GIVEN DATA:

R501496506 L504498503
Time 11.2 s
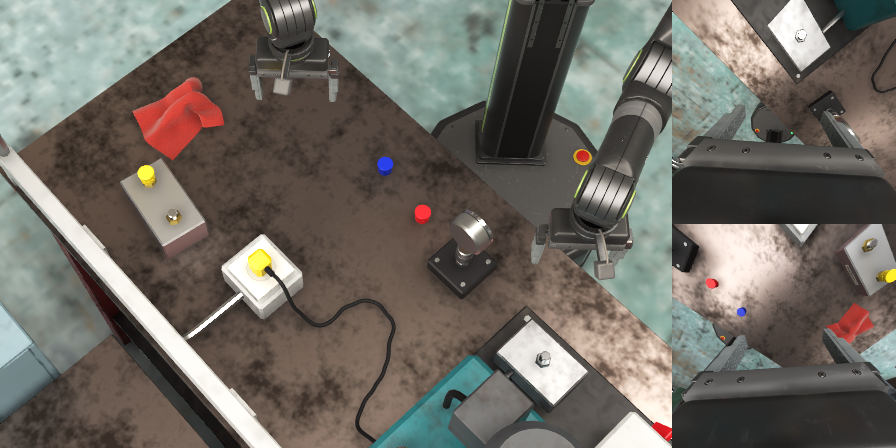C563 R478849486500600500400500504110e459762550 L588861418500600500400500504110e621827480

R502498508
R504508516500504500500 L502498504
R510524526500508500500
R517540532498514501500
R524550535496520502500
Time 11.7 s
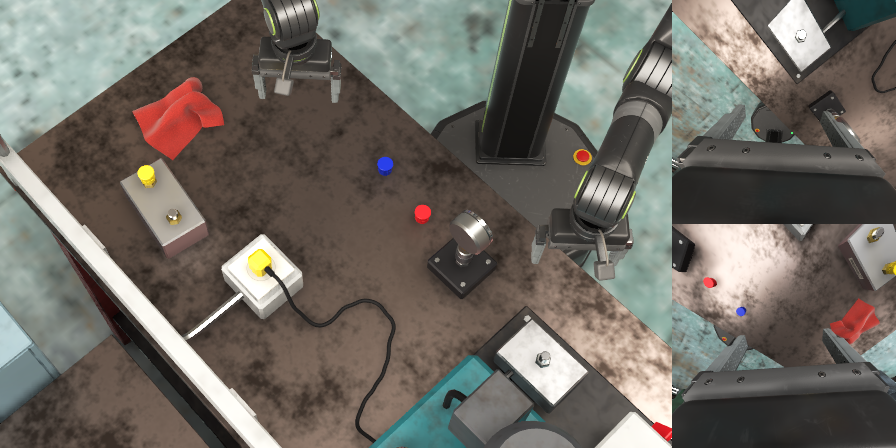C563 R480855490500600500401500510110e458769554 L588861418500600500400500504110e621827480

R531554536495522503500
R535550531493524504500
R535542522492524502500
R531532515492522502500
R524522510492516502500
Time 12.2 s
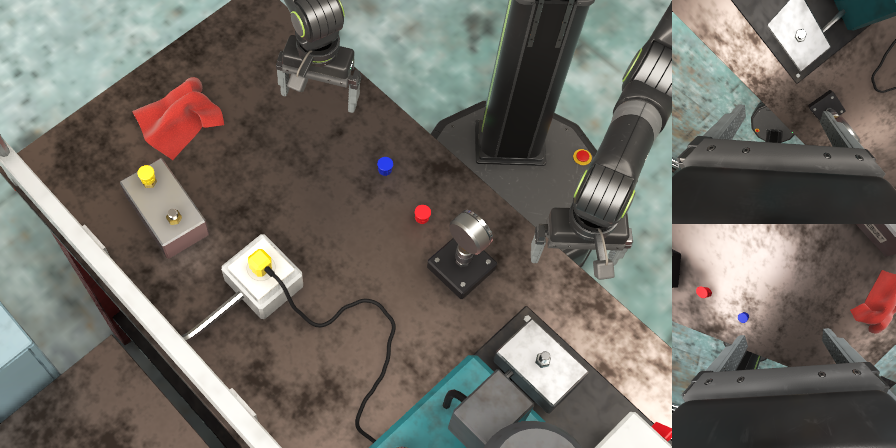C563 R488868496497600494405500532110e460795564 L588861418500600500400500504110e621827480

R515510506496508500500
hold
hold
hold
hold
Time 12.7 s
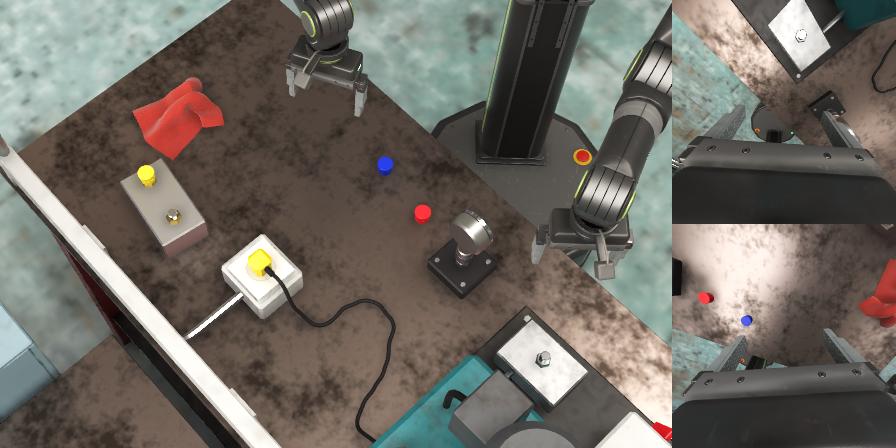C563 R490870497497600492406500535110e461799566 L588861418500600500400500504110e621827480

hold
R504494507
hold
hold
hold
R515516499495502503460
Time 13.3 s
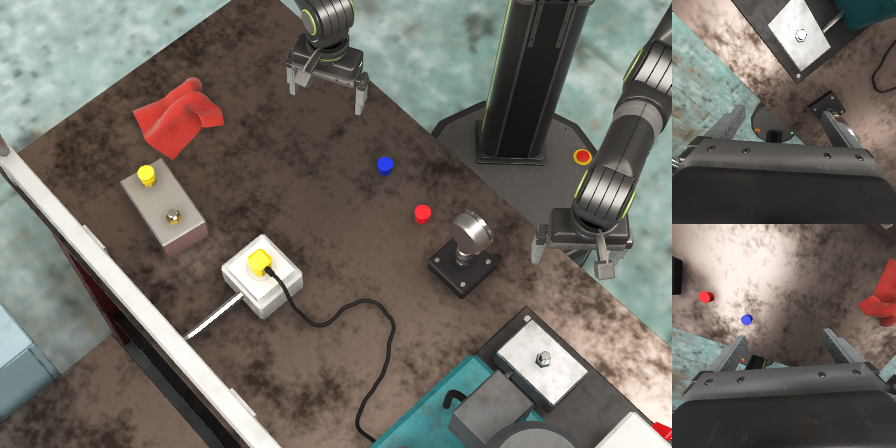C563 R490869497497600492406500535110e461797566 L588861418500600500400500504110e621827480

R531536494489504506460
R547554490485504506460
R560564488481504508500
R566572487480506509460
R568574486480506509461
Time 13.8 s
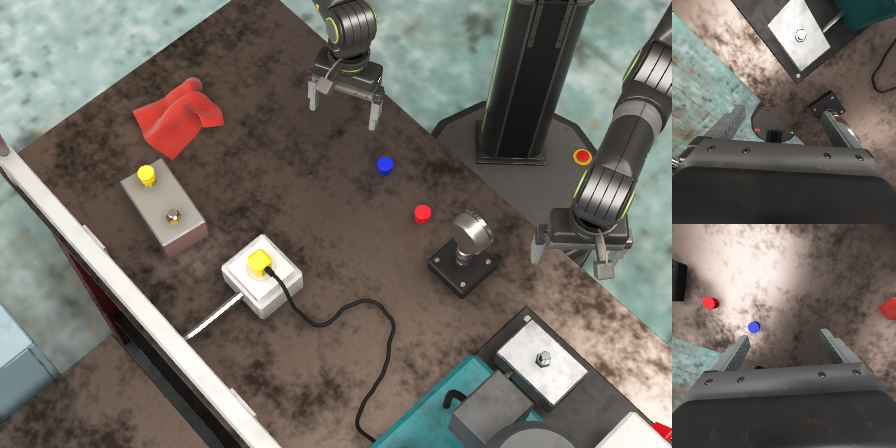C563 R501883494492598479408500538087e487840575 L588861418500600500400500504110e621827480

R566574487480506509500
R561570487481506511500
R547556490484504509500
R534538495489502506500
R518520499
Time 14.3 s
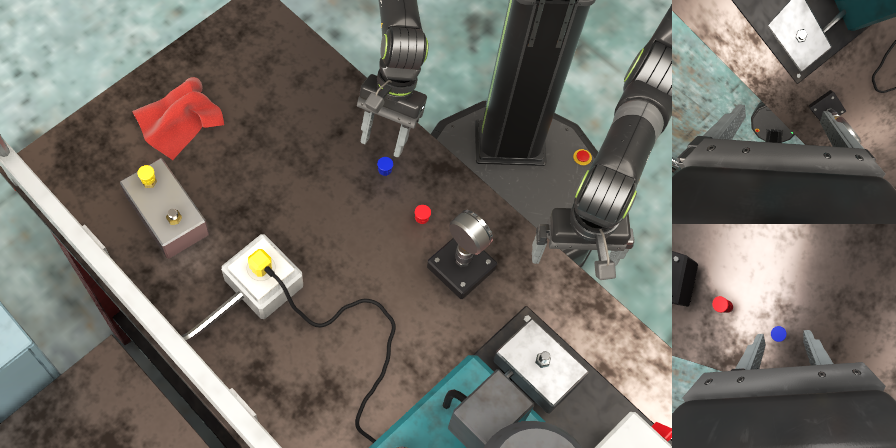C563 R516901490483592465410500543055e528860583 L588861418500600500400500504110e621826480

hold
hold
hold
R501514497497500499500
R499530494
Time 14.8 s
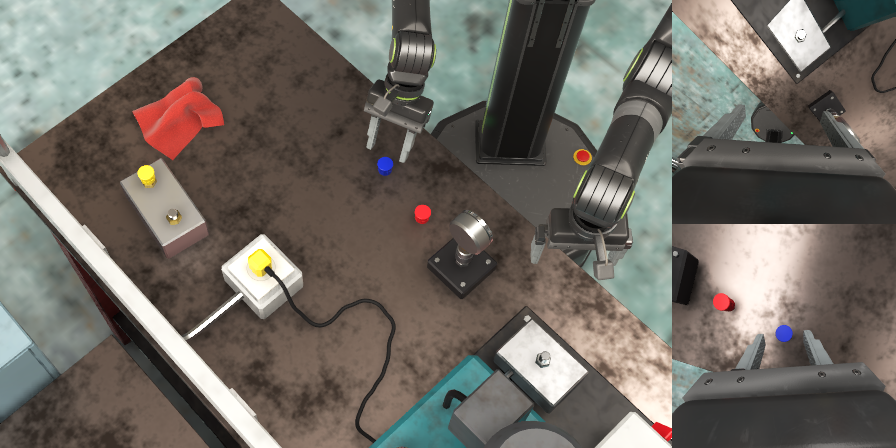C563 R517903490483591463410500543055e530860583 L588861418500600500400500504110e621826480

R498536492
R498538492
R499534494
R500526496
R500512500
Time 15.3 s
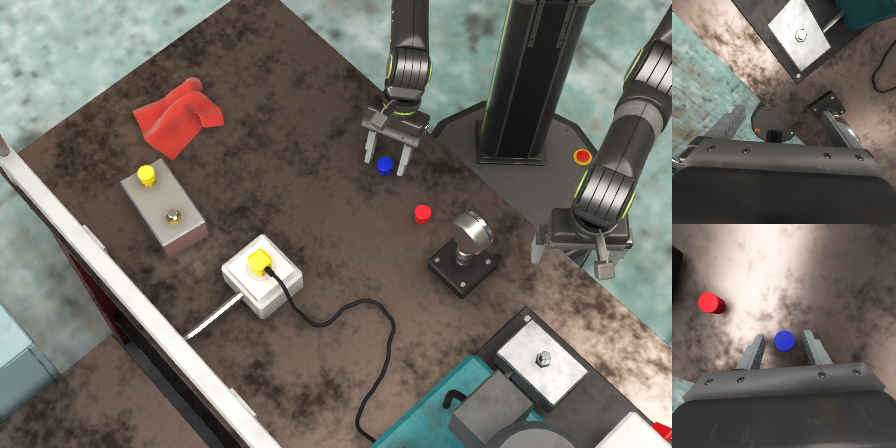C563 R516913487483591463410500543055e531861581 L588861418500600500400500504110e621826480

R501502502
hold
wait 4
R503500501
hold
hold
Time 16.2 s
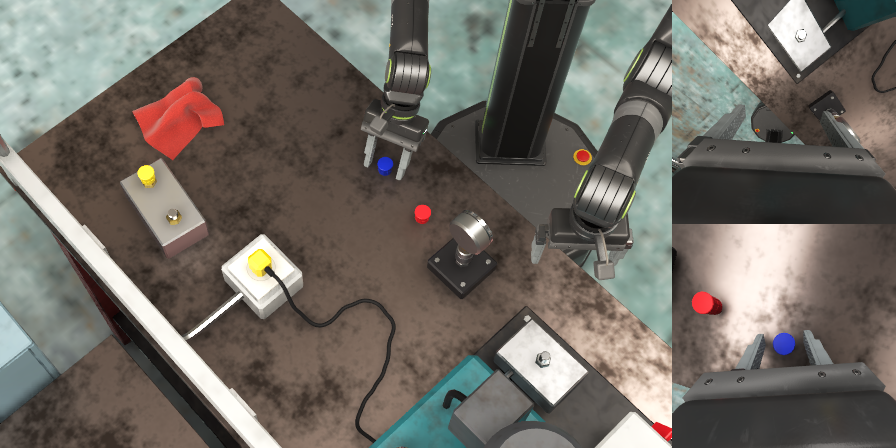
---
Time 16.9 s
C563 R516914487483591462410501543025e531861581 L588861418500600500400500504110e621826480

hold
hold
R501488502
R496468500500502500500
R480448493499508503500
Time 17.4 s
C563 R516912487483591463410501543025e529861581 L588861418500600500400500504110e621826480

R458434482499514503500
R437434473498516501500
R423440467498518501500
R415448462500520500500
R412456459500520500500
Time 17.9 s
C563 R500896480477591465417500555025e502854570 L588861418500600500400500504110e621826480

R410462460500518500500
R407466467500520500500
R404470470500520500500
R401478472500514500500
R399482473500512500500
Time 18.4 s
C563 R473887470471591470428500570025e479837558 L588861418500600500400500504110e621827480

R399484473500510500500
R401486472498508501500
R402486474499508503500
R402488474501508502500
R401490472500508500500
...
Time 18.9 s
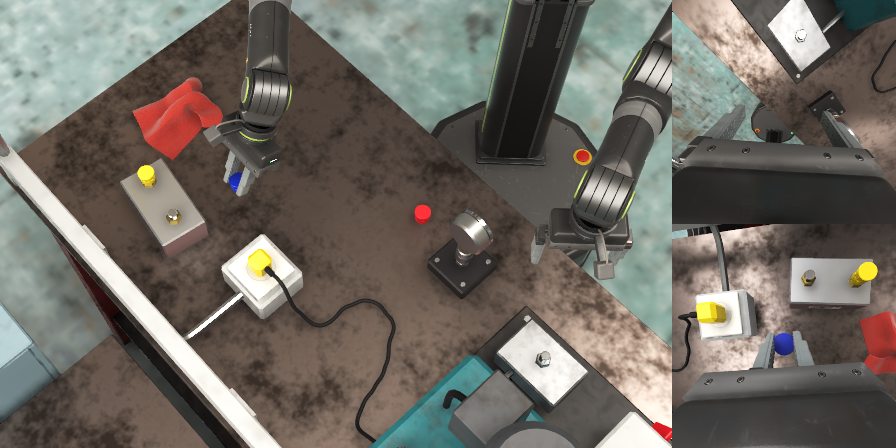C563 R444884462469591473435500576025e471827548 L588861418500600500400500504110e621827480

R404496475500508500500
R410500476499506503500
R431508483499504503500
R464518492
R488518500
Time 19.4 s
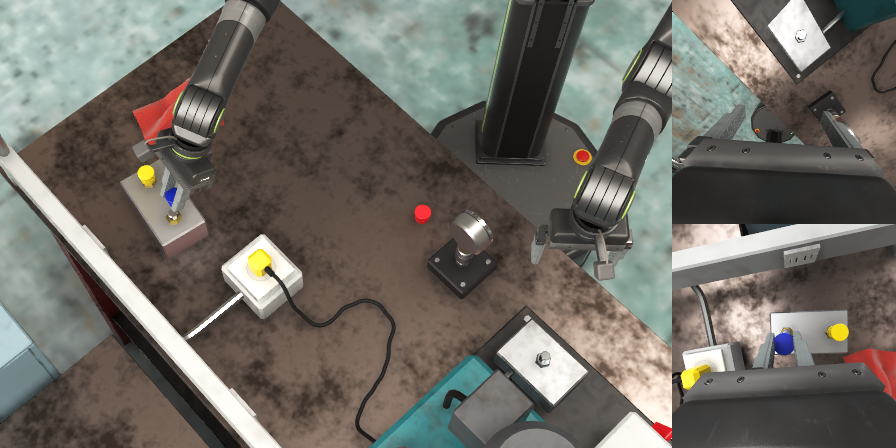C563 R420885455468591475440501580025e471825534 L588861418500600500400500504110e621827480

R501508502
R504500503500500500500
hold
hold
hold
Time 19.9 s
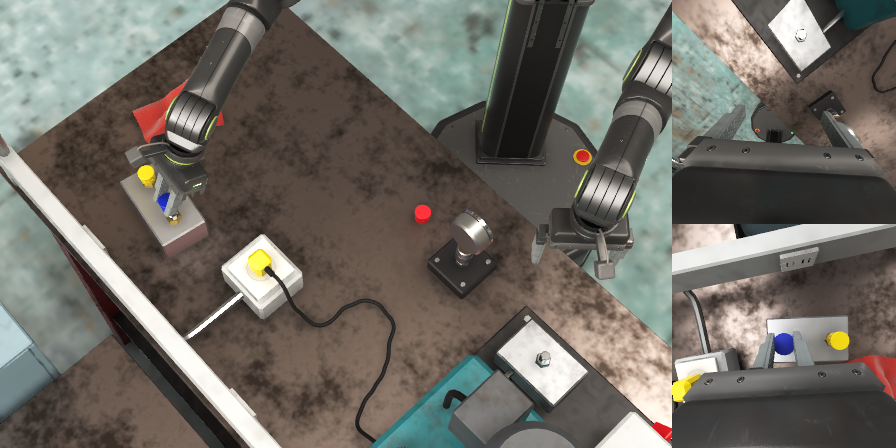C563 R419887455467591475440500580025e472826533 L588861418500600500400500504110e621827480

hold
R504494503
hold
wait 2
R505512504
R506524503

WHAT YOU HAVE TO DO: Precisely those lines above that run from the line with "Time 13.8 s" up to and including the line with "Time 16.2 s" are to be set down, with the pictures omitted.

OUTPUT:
Time 13.8 s
C563 R501883494492598479408500538087e487840575 L588861418500600500400500504110e621827480

R566574487480506509500
R561570487481506511500
R547556490484504509500
R534538495489502506500
R518520499
Time 14.3 s
C563 R516901490483592465410500543055e528860583 L588861418500600500400500504110e621826480

hold
hold
hold
R501514497497500499500
R499530494
Time 14.8 s
C563 R517903490483591463410500543055e530860583 L588861418500600500400500504110e621826480

R498536492
R498538492
R499534494
R500526496
R500512500
Time 15.3 s
C563 R516913487483591463410500543055e531861581 L588861418500600500400500504110e621826480

R501502502
hold
wait 4
R503500501
hold
hold
Time 16.2 s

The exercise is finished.